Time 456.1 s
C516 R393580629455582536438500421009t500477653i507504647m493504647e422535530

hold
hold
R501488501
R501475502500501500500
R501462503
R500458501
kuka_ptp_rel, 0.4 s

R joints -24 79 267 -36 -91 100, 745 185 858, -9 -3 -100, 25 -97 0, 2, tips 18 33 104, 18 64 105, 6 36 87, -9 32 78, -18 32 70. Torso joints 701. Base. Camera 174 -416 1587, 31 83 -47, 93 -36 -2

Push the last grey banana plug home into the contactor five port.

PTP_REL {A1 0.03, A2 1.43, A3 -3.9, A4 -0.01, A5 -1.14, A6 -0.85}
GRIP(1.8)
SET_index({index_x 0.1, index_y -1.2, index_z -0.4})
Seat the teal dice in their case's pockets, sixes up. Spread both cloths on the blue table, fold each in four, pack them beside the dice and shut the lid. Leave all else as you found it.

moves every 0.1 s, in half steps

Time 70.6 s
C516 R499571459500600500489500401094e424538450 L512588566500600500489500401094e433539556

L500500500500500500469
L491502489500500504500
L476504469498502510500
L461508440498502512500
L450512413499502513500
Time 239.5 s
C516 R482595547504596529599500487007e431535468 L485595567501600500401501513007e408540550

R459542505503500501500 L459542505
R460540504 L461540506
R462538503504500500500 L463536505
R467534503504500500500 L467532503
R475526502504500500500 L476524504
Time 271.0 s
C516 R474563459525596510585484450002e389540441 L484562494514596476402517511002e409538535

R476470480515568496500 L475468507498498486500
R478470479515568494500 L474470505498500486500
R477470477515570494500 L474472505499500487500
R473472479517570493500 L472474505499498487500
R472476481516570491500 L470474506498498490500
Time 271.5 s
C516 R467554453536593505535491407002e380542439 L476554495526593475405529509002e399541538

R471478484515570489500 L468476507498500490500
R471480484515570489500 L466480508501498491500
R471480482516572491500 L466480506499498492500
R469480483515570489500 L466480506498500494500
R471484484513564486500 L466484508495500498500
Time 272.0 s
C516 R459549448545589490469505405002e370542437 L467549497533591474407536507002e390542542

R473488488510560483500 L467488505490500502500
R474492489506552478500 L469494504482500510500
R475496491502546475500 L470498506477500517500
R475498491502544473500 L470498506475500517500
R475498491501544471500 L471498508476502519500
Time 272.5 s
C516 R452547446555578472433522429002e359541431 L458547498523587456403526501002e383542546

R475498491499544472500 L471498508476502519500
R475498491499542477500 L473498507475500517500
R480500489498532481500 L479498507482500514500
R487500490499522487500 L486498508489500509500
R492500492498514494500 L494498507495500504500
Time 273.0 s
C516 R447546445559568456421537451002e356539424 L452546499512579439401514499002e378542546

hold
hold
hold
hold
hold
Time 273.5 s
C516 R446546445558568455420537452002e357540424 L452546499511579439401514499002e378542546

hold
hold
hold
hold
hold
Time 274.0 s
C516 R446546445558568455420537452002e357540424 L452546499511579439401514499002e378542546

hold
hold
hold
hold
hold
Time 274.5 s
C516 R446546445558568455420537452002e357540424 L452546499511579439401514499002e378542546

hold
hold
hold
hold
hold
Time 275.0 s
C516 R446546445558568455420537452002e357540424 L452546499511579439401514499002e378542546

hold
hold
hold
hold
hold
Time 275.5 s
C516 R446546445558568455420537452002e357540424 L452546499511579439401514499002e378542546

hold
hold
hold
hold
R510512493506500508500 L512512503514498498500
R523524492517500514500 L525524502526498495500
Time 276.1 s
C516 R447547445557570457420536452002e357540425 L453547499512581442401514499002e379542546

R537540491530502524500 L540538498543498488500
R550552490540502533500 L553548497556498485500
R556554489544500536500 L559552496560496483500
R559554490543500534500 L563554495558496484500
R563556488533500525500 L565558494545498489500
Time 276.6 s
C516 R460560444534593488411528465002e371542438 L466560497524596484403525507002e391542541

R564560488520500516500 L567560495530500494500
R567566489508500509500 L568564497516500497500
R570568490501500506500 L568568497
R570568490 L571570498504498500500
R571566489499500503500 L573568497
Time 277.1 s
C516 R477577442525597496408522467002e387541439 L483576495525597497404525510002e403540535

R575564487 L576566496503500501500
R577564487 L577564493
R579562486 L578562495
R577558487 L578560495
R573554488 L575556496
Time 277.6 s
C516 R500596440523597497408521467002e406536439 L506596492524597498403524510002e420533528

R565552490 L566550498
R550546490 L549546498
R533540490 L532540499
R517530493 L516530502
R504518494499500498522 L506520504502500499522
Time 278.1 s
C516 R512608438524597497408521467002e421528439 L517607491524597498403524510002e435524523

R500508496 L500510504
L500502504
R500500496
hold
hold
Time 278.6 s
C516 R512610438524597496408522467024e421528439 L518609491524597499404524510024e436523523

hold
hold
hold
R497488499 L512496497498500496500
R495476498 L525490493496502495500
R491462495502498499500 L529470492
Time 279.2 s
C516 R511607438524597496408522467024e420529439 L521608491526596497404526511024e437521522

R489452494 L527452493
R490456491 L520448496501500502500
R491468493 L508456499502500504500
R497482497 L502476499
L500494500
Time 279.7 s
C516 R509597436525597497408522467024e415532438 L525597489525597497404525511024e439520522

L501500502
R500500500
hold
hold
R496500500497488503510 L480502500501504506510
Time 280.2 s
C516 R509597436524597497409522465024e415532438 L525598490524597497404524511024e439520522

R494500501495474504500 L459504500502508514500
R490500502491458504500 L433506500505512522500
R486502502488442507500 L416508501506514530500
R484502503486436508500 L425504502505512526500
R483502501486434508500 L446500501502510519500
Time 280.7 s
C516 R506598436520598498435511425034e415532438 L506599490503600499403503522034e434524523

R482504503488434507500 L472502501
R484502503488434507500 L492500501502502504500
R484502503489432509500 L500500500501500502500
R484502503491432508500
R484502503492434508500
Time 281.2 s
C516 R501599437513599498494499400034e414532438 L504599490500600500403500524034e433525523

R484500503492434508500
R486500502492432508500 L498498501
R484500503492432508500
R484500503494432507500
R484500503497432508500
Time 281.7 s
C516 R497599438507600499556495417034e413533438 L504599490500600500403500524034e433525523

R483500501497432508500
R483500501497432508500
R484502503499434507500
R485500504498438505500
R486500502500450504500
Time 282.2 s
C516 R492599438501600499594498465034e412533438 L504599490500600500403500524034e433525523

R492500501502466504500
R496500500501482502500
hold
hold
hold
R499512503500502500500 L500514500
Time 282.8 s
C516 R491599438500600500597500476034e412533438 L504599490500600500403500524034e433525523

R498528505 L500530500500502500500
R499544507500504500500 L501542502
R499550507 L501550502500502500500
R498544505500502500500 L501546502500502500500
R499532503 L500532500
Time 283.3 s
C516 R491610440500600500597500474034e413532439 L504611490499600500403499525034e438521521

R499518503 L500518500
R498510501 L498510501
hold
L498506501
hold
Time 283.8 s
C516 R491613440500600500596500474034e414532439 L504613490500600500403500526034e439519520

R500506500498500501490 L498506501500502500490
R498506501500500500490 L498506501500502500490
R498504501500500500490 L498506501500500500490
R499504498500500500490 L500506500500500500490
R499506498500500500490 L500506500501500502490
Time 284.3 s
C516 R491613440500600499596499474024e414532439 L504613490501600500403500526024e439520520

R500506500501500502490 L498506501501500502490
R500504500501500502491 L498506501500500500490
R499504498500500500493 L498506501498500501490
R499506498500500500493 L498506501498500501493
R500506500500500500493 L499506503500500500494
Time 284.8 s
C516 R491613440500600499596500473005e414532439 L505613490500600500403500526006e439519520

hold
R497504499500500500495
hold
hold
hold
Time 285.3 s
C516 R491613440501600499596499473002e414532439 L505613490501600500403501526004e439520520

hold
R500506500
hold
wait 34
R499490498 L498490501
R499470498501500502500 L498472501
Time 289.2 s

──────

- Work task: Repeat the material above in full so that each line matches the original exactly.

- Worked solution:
Time 456.1 s
C516 R393580629455582536438500421009t500477653i507504647m493504647e422535530

hold
hold
R501488501
R501475502500501500500
R501462503
R500458501
kuka_ptp_rel, 0.4 s

R joints -24 79 267 -36 -91 100, 745 185 858, -9 -3 -100, 25 -97 0, 2, tips 18 33 104, 18 64 105, 6 36 87, -9 32 78, -18 32 70. Torso joints 701. Base. Camera 174 -416 1587, 31 83 -47, 93 -36 -2

Push the last grey banana plug home into the contactor five port.

PTP_REL {A1 0.03, A2 1.43, A3 -3.9, A4 -0.01, A5 -1.14, A6 -0.85}
GRIP(1.8)
SET_index({index_x 0.1, index_y -1.2, index_z -0.4})
Seat the teal dice in their case's pockets, sixes up. Spread both cloths on the blue table, fold each in four, pack them beside the dice and shut the lid. Leave all else as you found it.

moves every 0.1 s, in half steps

Time 70.6 s
C516 R499571459500600500489500401094e424538450 L512588566500600500489500401094e433539556

L500500500500500500469
L491502489500500504500
L476504469498502510500
L461508440498502512500
L450512413499502513500
Time 239.5 s
C516 R482595547504596529599500487007e431535468 L485595567501600500401501513007e408540550

R459542505503500501500 L459542505
R460540504 L461540506
R462538503504500500500 L463536505
R467534503504500500500 L467532503
R475526502504500500500 L476524504
Time 271.0 s
C516 R474563459525596510585484450002e389540441 L484562494514596476402517511002e409538535

R476470480515568496500 L475468507498498486500
R478470479515568494500 L474470505498500486500
R477470477515570494500 L474472505499500487500
R473472479517570493500 L472474505499498487500
R472476481516570491500 L470474506498498490500
Time 271.5 s
C516 R467554453536593505535491407002e380542439 L476554495526593475405529509002e399541538

R471478484515570489500 L468476507498500490500
R471480484515570489500 L466480508501498491500
R471480482516572491500 L466480506499498492500
R469480483515570489500 L466480506498500494500
R471484484513564486500 L466484508495500498500
Time 272.0 s
C516 R459549448545589490469505405002e370542437 L467549497533591474407536507002e390542542

R473488488510560483500 L467488505490500502500
R474492489506552478500 L469494504482500510500
R475496491502546475500 L470498506477500517500
R475498491502544473500 L470498506475500517500
R475498491501544471500 L471498508476502519500
Time 272.5 s
C516 R452547446555578472433522429002e359541431 L458547498523587456403526501002e383542546

R475498491499544472500 L471498508476502519500
R475498491499542477500 L473498507475500517500
R480500489498532481500 L479498507482500514500
R487500490499522487500 L486498508489500509500
R492500492498514494500 L494498507495500504500
Time 273.0 s
C516 R447546445559568456421537451002e356539424 L452546499512579439401514499002e378542546

hold
hold
hold
hold
hold
Time 273.5 s
C516 R446546445558568455420537452002e357540424 L452546499511579439401514499002e378542546

hold
hold
hold
hold
hold
Time 274.0 s
C516 R446546445558568455420537452002e357540424 L452546499511579439401514499002e378542546

hold
hold
hold
hold
hold
Time 274.5 s
C516 R446546445558568455420537452002e357540424 L452546499511579439401514499002e378542546

hold
hold
hold
hold
hold
Time 275.0 s
C516 R446546445558568455420537452002e357540424 L452546499511579439401514499002e378542546

hold
hold
hold
hold
hold
Time 275.5 s
C516 R446546445558568455420537452002e357540424 L452546499511579439401514499002e378542546

hold
hold
hold
hold
R510512493506500508500 L512512503514498498500
R523524492517500514500 L525524502526498495500
Time 276.1 s
C516 R447547445557570457420536452002e357540425 L453547499512581442401514499002e379542546

R537540491530502524500 L540538498543498488500
R550552490540502533500 L553548497556498485500
R556554489544500536500 L559552496560496483500
R559554490543500534500 L563554495558496484500
R563556488533500525500 L565558494545498489500
Time 276.6 s
C516 R460560444534593488411528465002e371542438 L466560497524596484403525507002e391542541

R564560488520500516500 L567560495530500494500
R567566489508500509500 L568564497516500497500
R570568490501500506500 L568568497
R570568490 L571570498504498500500
R571566489499500503500 L573568497
Time 277.1 s
C516 R477577442525597496408522467002e387541439 L483576495525597497404525510002e403540535

R575564487 L576566496503500501500
R577564487 L577564493
R579562486 L578562495
R577558487 L578560495
R573554488 L575556496
Time 277.6 s
C516 R500596440523597497408521467002e406536439 L506596492524597498403524510002e420533528

R565552490 L566550498
R550546490 L549546498
R533540490 L532540499
R517530493 L516530502
R504518494499500498522 L506520504502500499522
Time 278.1 s
C516 R512608438524597497408521467002e421528439 L517607491524597498403524510002e435524523

R500508496 L500510504
L500502504
R500500496
hold
hold
Time 278.6 s
C516 R512610438524597496408522467024e421528439 L518609491524597499404524510024e436523523

hold
hold
hold
R497488499 L512496497498500496500
R495476498 L525490493496502495500
R491462495502498499500 L529470492
Time 279.2 s
C516 R511607438524597496408522467024e420529439 L521608491526596497404526511024e437521522

R489452494 L527452493
R490456491 L520448496501500502500
R491468493 L508456499502500504500
R497482497 L502476499
L500494500
Time 279.7 s
C516 R509597436525597497408522467024e415532438 L525597489525597497404525511024e439520522

L501500502
R500500500
hold
hold
R496500500497488503510 L480502500501504506510
Time 280.2 s
C516 R509597436524597497409522465024e415532438 L525598490524597497404524511024e439520522

R494500501495474504500 L459504500502508514500
R490500502491458504500 L433506500505512522500
R486502502488442507500 L416508501506514530500
R484502503486436508500 L425504502505512526500
R483502501486434508500 L446500501502510519500
Time 280.7 s
C516 R506598436520598498435511425034e415532438 L506599490503600499403503522034e434524523

R482504503488434507500 L472502501
R484502503488434507500 L492500501502502504500
R484502503489432509500 L500500500501500502500
R484502503491432508500
R484502503492434508500
Time 281.2 s
C516 R501599437513599498494499400034e414532438 L504599490500600500403500524034e433525523

R484500503492434508500
R486500502492432508500 L498498501
R484500503492432508500
R484500503494432507500
R484500503497432508500
Time 281.7 s
C516 R497599438507600499556495417034e413533438 L504599490500600500403500524034e433525523

R483500501497432508500
R483500501497432508500
R484502503499434507500
R485500504498438505500
R486500502500450504500
Time 282.2 s
C516 R492599438501600499594498465034e412533438 L504599490500600500403500524034e433525523

R492500501502466504500
R496500500501482502500
hold
hold
hold
R499512503500502500500 L500514500
Time 282.8 s
C516 R491599438500600500597500476034e412533438 L504599490500600500403500524034e433525523

R498528505 L500530500500502500500
R499544507500504500500 L501542502
R499550507 L501550502500502500500
R498544505500502500500 L501546502500502500500
R499532503 L500532500
Time 283.3 s
C516 R491610440500600500597500474034e413532439 L504611490499600500403499525034e438521521

R499518503 L500518500
R498510501 L498510501
hold
L498506501
hold
Time 283.8 s
C516 R491613440500600500596500474034e414532439 L504613490500600500403500526034e439519520

R500506500498500501490 L498506501500502500490
R498506501500500500490 L498506501500502500490
R498504501500500500490 L498506501500500500490
R499504498500500500490 L500506500500500500490
R499506498500500500490 L500506500501500502490
Time 284.3 s
C516 R491613440500600499596499474024e414532439 L504613490501600500403500526024e439520520

R500506500501500502490 L498506501501500502490
R500504500501500502491 L498506501500500500490
R499504498500500500493 L498506501498500501490
R499506498500500500493 L498506501498500501493
R500506500500500500493 L499506503500500500494
Time 284.8 s
C516 R491613440500600499596500473005e414532439 L505613490500600500403500526006e439519520

hold
R497504499500500500495
hold
hold
hold
Time 285.3 s
C516 R491613440501600499596499473002e414532439 L505613490501600500403501526004e439520520

hold
R500506500
hold
wait 34
R499490498 L498490501
R499470498501500502500 L498472501
Time 289.2 s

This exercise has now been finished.